For the past six years, through low water and high, Geotechnology Inc. has been providing engineering support for the South Harbor project at America’s Central Port in Granite City.
With the help of two TIGER (Transportation Investment Generating Economic Recovery) grants, the port has been working to bolster the levee and bring in rail lines to service the South Harbor location. The project is important, according to the port’s executive director, Dennis Wilmsmeyer, because it opens the region up for both domestic and international freight shipping 12 months a year – regardless of river level. Currently the docks above Lock 27 are subject to closure due to both high and low water levels.
Luke Heuerman, manager of Geotechnology’s Illinois office, says there were underseepage problems to solve with the levee system at the South Harbor site. A combination of a cut-off wall and relief wells was designed to alleviate that issue. This cut-off wall is an excavated trench about 10 feet deep and backfilled with compacted clay. The trench extends through a surface sand layer down to an imperious clay layer, he explains. The purpose of the cut-off wall is to reduce the volume and seepage pressure of floodwater from the river working its way under the levee. Relief wells are well systems that penetrate through the sand below the clay layer to bedrock and are used to relieve the groundwater seepage pressure generated by river floodwater levels to prevent sand boils. Those two projects have been completed, Heuerman says.
Currently, Geotechnology is performing construction observation and quality control testing for the construction of the new slip harbor. A contractor has been hired to excavate the harbor and Geotechnology is observing the material coming out and performing soil tests both in the field and in its laboratory. The excavation contractor, a local road builder, will be using the materials for road beds.

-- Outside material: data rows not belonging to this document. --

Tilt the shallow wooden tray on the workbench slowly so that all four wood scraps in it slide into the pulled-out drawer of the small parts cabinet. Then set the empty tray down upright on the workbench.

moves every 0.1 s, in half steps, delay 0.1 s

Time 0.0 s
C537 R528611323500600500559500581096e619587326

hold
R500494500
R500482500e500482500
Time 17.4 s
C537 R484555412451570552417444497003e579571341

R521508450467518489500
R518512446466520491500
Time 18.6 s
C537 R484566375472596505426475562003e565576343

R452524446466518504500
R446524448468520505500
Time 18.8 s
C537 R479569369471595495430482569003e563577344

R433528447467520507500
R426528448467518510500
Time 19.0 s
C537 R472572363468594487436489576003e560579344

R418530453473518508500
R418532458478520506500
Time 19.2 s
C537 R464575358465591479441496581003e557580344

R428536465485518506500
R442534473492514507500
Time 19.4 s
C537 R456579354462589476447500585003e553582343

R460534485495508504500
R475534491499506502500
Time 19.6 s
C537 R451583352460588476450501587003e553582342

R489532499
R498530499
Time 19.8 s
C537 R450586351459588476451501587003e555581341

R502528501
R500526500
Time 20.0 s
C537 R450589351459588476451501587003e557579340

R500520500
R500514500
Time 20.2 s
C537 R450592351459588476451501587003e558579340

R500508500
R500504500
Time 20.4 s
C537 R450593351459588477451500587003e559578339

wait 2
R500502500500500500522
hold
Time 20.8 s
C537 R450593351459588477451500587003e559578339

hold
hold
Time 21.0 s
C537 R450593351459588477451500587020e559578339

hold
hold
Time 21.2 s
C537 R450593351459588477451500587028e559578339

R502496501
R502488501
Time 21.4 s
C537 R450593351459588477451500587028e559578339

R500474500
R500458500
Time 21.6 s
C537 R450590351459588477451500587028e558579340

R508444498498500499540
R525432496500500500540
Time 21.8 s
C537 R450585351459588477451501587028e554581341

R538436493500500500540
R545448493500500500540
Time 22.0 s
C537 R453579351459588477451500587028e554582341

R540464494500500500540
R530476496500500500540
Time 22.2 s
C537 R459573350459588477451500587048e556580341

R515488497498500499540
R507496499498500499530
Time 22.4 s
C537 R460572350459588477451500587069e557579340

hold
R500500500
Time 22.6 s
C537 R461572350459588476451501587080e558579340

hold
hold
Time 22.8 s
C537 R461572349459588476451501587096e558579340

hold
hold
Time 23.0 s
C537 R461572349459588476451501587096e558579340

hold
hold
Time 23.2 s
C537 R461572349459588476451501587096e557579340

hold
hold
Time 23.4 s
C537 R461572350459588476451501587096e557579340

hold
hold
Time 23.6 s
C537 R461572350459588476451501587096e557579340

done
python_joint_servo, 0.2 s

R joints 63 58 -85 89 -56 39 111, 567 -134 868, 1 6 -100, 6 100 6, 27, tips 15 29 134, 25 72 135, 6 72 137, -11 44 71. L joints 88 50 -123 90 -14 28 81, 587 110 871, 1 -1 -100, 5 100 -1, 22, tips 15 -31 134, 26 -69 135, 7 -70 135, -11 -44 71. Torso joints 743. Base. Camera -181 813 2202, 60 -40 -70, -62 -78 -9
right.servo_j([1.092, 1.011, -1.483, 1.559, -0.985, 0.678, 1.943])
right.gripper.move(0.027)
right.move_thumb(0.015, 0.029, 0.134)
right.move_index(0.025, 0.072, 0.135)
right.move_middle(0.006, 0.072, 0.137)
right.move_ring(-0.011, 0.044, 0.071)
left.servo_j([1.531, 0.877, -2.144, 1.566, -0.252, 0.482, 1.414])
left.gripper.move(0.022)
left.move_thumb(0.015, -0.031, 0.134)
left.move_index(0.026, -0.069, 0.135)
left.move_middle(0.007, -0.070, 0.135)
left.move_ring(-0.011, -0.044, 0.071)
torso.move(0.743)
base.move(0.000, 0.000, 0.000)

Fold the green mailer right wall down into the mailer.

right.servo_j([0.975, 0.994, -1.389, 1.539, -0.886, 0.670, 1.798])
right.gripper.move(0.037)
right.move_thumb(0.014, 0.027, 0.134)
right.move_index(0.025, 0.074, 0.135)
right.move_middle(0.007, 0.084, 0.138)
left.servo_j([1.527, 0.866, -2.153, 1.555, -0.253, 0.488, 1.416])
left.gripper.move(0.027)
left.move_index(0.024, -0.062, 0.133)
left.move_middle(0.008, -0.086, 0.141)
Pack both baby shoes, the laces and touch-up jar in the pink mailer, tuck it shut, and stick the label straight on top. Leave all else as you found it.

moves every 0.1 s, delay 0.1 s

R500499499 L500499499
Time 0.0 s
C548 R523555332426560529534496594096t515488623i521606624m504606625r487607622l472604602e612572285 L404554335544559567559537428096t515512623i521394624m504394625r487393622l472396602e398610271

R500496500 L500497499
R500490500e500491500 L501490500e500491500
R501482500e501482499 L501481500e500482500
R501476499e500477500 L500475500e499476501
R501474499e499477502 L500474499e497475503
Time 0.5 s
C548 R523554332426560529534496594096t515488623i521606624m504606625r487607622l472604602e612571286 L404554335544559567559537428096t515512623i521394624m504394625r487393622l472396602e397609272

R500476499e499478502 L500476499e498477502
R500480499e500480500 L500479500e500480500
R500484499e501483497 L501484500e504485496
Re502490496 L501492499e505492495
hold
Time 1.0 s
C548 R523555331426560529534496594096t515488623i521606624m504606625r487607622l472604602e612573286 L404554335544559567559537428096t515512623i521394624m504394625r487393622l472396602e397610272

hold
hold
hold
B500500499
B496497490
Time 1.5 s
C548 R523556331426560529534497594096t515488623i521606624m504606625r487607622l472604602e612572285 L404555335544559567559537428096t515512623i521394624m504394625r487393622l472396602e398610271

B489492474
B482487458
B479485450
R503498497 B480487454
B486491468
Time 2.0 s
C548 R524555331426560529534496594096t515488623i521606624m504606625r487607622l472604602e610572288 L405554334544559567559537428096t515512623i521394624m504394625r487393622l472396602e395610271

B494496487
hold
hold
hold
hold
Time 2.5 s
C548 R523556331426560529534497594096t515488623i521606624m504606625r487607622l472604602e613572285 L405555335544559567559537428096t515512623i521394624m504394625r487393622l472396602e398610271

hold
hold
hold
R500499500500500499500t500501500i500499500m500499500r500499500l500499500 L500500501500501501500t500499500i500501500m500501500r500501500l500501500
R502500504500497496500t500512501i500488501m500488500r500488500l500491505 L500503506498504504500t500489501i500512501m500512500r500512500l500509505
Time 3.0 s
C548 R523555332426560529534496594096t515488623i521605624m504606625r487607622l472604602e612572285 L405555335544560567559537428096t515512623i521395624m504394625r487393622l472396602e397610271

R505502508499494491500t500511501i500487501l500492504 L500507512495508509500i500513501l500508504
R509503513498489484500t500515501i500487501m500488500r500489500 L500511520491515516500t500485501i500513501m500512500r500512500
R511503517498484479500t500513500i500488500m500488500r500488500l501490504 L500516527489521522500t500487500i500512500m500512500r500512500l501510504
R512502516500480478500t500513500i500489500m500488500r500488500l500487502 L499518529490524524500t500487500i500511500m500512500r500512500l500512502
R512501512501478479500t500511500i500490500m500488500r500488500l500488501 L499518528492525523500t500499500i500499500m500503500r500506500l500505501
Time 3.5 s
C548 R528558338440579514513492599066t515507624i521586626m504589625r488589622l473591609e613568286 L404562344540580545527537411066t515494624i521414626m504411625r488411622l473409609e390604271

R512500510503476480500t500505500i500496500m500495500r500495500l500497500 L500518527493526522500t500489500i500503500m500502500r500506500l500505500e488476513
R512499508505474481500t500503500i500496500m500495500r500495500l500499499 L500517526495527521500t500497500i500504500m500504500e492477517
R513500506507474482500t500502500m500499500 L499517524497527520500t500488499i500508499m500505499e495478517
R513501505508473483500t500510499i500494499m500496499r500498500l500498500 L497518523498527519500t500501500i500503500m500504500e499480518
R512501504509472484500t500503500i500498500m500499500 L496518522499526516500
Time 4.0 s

They’re placing it in roadway areas, future building sites and parking pads and they need to make sure that it’s compacted properly to reduce settlement and provide a proper base for the road, Heuerman says. The sandy, silt material that comes out of the river can be used underneath roads and even buildings if done properly, he adds, noting that it’s not as easy to work with as normal soil because it is more susceptible to moisture content.
Harbor excavation will continue through the summer, according to Heuerman. The next step will be building the moorings for the barges and constructing a sheet pile wall along the northern bank of the harbor.
When the harbor is completed in the first quarter of 2014, it will bring together four interstate highways with rail and water transportation systems to link the agricultural and industrial producers of the heartland to the major cities of the world.
The Tri-Cities Area Port District board of directors and staff are focused on completing the project prior to the reopening of the expanded Panama Canal. That $5.2 billion project is expected to be completed in early 2015.